E como responder tal pergunta a uma criança?
Segundo doutor Bouer, muitos pais e até professores recorrem a metáforas para explicar temas sobre sexualidade, mas nem sempre essa é uma boa estratégia.
“Se a metáfora ajudar a criança a entender o que está sendo falado, sem gerar mais dúvidas na cabeça dela, é válido. Porém, não vale usar uma metáfora para inventar uma situação que não existe no mundo real, como a história da cegonha que trouxe o bebê”, adverte o médico”. “Precisamos enterrar a história da cegonha.”
A mãe de Enrico conta que tenta simplificar as palavras para explicar de um modo que o filho entenda, dentro do contexto da idade e da experiência de mundo que o menino tem.
“O que nunca fizemos foi contar estórias de cegonha, repolho, ou coisas do tipo. Também somos objetivos: explicamos pontualmente o que satisfaz a curiosidade dele e não avançamos”, conta a mãe.

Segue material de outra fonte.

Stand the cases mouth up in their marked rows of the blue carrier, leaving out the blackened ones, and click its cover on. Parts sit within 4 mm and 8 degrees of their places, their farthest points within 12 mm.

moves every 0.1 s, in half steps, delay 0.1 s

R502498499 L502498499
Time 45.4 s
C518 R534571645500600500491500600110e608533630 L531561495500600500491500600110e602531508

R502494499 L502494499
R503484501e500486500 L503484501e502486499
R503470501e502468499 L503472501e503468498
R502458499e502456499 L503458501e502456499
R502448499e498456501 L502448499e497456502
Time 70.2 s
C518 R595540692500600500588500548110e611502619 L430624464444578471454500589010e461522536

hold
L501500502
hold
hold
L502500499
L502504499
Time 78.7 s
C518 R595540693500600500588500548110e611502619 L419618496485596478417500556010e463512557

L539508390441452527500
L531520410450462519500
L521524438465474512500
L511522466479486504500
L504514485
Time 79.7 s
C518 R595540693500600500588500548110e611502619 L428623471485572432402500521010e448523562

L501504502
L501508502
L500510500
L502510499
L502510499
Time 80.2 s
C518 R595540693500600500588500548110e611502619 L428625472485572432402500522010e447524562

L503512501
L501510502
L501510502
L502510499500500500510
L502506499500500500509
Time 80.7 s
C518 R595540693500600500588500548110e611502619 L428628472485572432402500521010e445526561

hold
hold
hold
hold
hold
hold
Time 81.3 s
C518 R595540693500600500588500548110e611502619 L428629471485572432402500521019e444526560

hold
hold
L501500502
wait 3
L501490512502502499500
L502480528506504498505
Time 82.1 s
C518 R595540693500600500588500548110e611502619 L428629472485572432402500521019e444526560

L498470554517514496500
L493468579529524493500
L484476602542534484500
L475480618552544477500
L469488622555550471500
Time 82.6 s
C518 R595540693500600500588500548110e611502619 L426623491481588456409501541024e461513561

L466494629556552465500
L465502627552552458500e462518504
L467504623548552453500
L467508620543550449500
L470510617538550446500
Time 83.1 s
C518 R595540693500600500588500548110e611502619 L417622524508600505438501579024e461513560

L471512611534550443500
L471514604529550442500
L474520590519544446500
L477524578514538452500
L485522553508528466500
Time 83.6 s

“Já aconteceu de uma mãe grávida de uma amiguinha de classe do Enrico tentar explicar para eles que o bebê na barriga dela era uma ‘pérola’ que o papai plantou com um beijo e o Enrico dizer: ‘Não é não, tia. O papai planta a sementinha com o ‘pipi’.”
Não diferenciar objetos, cores e comportamentos “permitidos” para meninos e meninas, como forçar as meninas a cruzar as pernas quando sentam ou estimular os meninos a serem agressivos nas brincadeiras, por exemplo, também faz parte de uma educação sexual saudável física e emocionalmente.
“Não ter preconceitos e tabus sexuais começa dentro de casa e na infância. Os pais não devem fazer distinção quanto à utilização de cores e brinquedos entre meninos e meninas. É provado que estes objetos e cores não determinam nossa sexualidade, mas podem interferir na maneira como vemos e respeitamos o sexo oposto e o diferente de nós”, afirma Bonfim.
“O maior problema da ideia da fragilidade feminina e da mulher como um ser mais sensível e do homem como um ser que deve reprimir seus sentimentos e ser forte é que geramos mulheres fragilizadas e submissas e homens insensíveis, brutos e com dificuldades de demonstrar seu afeto”, completa a educadora.
O mais importante de uma educação sexual consciente para crianças é ensinar o que é amar, se relacionar, o que é afeto e privacidade, assim como identificar o que é abuso. Ou seja, a reconhecer, respeitar e defender o próprio corpo e o corpo do outro.
“Por meio da educação sexual, é possível ensinar a criança a não deixar que nenhuma outra pessoa tire sua roupa, toque em seu corpo e em suas partes íntimas. Também deve-se orientar desde pequeno que, caso essas situações ocorram, ela nunca deve ter vergonha e escondê-las, devem comunicar imediatamente os pais”, alerta Bonfim.
“Isso é fundamental para que a criança possa prevenir um abuso ou violência sexual, pois ela saberá diferenciar carinho, afeto, privacidade, de abuso e violência.”